■ミラノ・コルティナオリンピック™ スノーボード男子ハーフパイプ決勝(日本時間14日、リビーニョ)
男子ハーフパイプの決勝が行われ、2022年北京五輪金メダリストの平野歩夢(27、TOKIOインカラミ)は連覇と4大会連続メダルは逃したが、2回目で大技・4回転半をメイクするなど大健闘し、7位入賞となった。3大会連続五輪出場の戸塚優斗(24、ヨネックス)が悲願の金メダルを獲得、初出場の山田琉聖(19、専門学校JWSC)が銅メダルに輝き、日本勢がW表彰台を達成した。

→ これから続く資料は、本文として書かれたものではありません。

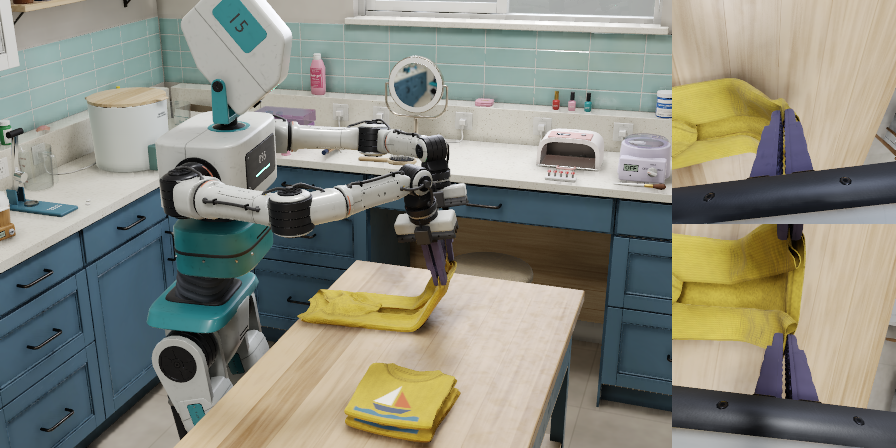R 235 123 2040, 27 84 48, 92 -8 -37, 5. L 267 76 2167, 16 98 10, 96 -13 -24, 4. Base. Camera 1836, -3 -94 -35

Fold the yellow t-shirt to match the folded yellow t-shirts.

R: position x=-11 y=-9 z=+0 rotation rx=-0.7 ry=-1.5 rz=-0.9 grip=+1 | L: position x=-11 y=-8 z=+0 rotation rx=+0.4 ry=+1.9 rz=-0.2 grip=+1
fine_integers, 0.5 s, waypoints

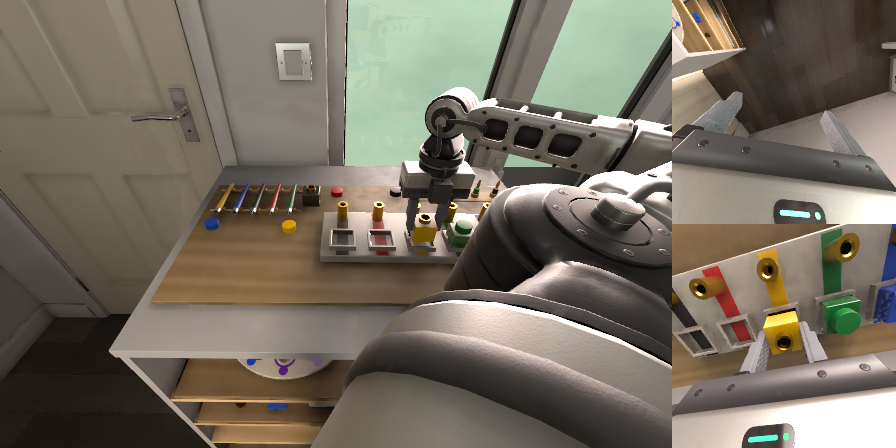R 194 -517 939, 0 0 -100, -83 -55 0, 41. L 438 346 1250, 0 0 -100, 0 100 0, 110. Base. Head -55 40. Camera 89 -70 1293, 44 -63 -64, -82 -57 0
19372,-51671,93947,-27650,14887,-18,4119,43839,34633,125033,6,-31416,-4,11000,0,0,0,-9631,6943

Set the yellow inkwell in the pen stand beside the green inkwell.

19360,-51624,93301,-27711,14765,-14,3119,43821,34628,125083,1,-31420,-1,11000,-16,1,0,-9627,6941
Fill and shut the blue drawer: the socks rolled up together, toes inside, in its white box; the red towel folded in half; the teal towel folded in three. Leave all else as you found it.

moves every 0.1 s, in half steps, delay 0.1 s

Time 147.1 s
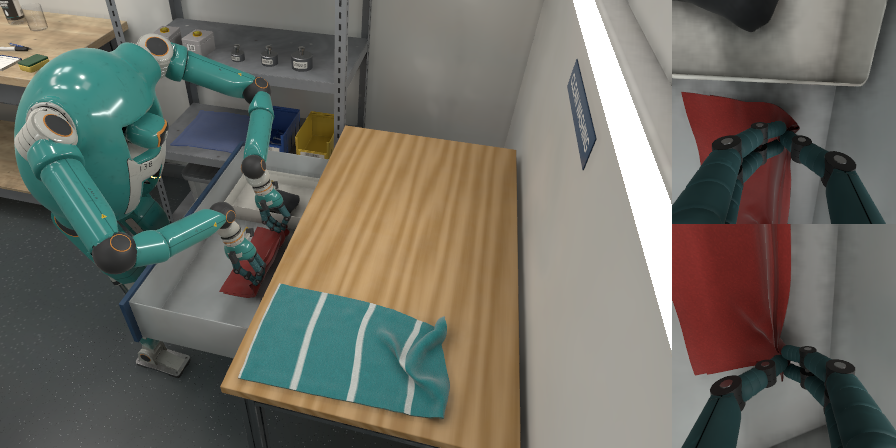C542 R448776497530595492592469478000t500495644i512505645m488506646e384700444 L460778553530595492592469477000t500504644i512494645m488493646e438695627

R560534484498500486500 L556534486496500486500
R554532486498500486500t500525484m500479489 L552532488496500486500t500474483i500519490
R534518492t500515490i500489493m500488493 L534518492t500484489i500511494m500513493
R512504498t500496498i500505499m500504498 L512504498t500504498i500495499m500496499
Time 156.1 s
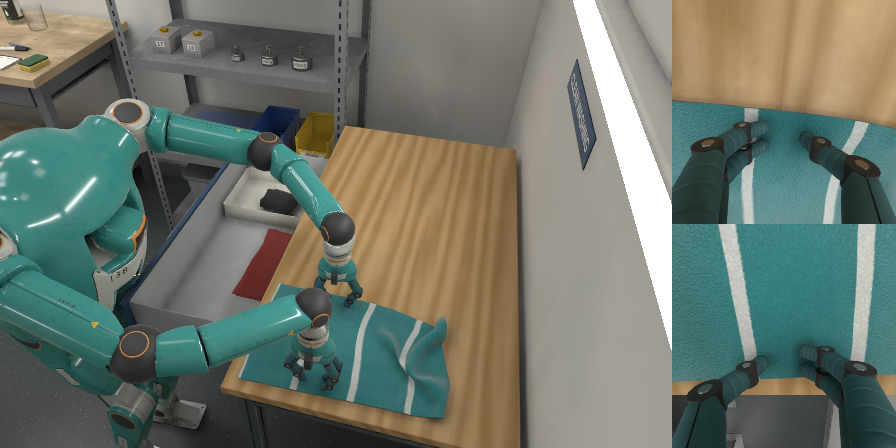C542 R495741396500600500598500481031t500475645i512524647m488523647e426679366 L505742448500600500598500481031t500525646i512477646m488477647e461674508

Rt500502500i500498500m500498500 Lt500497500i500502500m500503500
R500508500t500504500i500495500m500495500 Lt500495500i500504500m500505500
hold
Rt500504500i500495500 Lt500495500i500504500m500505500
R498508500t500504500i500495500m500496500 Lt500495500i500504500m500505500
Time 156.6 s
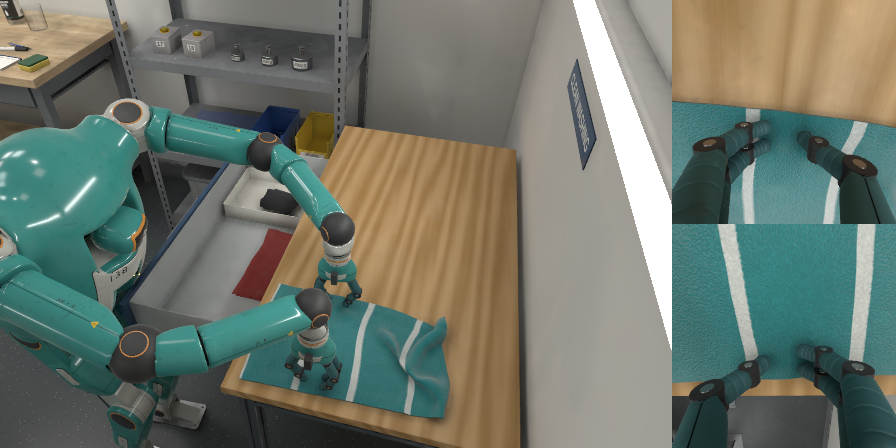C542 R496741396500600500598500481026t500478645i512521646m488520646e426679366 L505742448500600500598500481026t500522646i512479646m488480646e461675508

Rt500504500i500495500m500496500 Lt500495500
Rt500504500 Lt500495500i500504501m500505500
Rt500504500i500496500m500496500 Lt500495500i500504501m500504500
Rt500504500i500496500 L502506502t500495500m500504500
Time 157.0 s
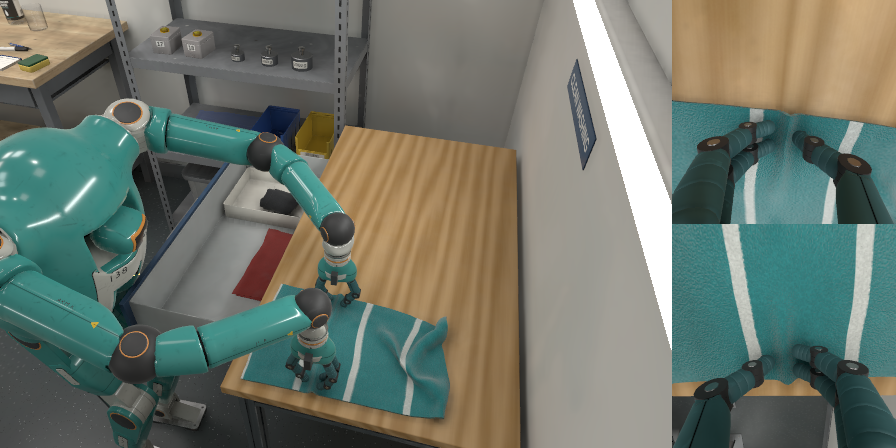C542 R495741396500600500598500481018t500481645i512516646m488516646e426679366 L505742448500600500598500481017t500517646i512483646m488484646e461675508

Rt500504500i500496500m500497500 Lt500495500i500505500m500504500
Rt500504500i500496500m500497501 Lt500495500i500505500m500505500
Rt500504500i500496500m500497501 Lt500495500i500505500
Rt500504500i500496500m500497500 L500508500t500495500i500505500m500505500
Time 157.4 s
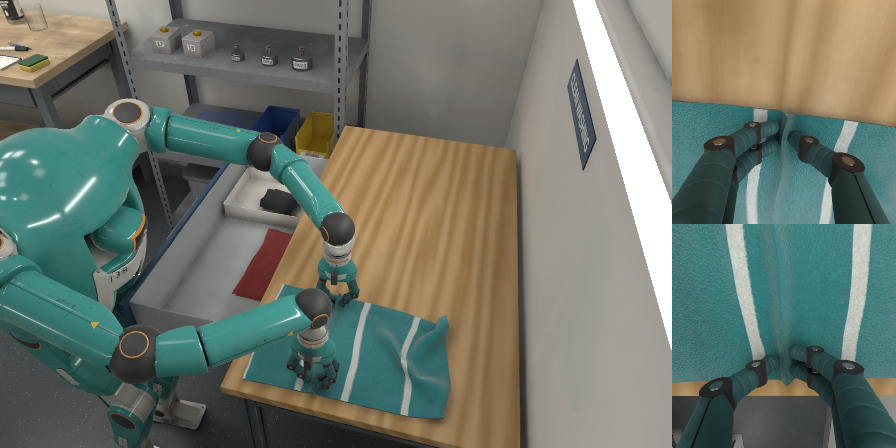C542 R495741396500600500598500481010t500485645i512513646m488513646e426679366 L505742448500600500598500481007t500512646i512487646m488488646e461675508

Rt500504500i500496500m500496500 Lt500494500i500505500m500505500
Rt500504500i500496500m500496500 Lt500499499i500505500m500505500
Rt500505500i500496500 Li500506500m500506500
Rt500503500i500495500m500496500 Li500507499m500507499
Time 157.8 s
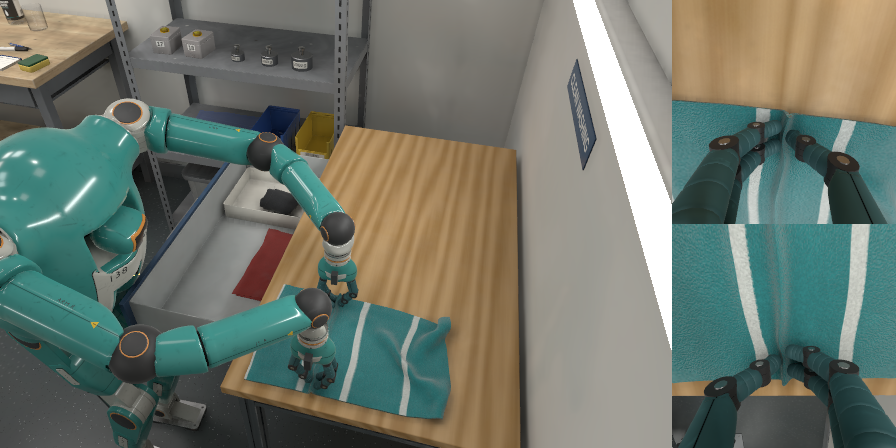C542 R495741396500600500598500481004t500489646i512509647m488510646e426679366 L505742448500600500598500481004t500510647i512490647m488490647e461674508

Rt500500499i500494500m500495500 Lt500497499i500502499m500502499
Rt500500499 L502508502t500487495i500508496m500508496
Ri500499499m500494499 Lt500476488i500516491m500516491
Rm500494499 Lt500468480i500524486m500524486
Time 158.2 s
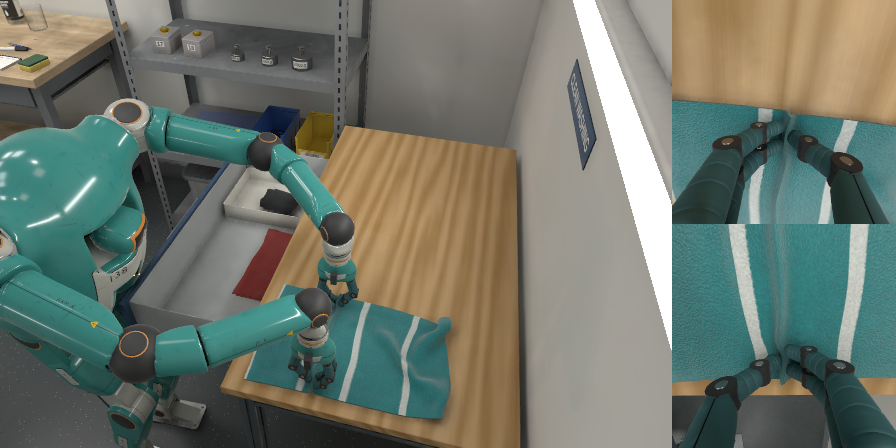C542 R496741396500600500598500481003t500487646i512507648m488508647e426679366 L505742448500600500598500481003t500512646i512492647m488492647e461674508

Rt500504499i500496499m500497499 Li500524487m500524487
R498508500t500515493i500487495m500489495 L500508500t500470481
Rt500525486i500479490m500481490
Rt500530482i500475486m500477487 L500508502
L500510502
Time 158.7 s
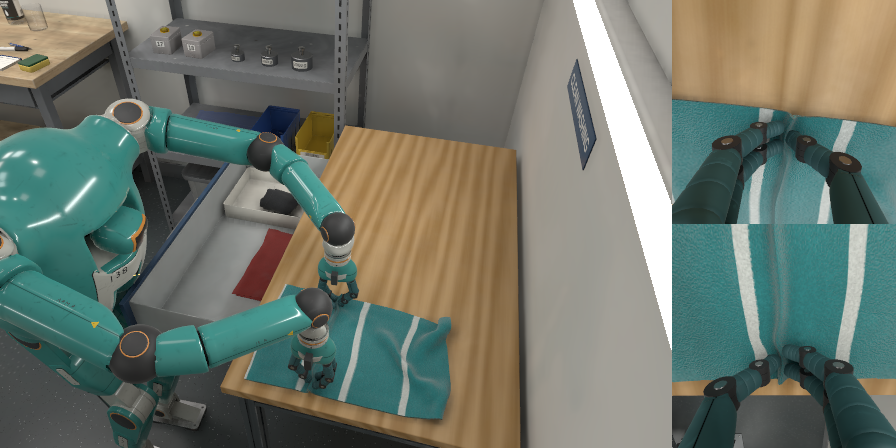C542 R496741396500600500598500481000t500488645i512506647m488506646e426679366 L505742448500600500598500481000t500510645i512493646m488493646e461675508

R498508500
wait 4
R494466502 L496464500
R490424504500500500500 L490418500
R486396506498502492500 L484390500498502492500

骨折を抱えながら出場した平野は、1本目から転倒者が続出する中、6番目にドロップイン。3回転半からのダブルコーク1440(4回転)と順調に決めた。しかし3本目のトリックで大技・ダブルコーク1620(4回転半)に挑戦したが転倒、27.50点だった。しかし2回目に、1回目で転倒した大技・4回転半を決め、フルメイク。86.50点をマークした。3回目は転倒で、4大会連続のメダルはならなかったが、堂々の滑りを見せた。
競技後、平野は「本当にすごく白熱した戦いで、無事生きて帰って来れてよかったなっていう本当それだけですね」と心境を吐露。「やっぱりいろいろな感情だったりとか怪我したこととかある程度頭から消し去らないと、ここまでのトリックに取り組めないようなそれぐらい自分も、今まで出したことないようなそういうリスクをかけていかなきゃなかったんで、思い切って本当は生きるか死ぬかの戦いみたいな気持ちは持って滑りました」と振り返った。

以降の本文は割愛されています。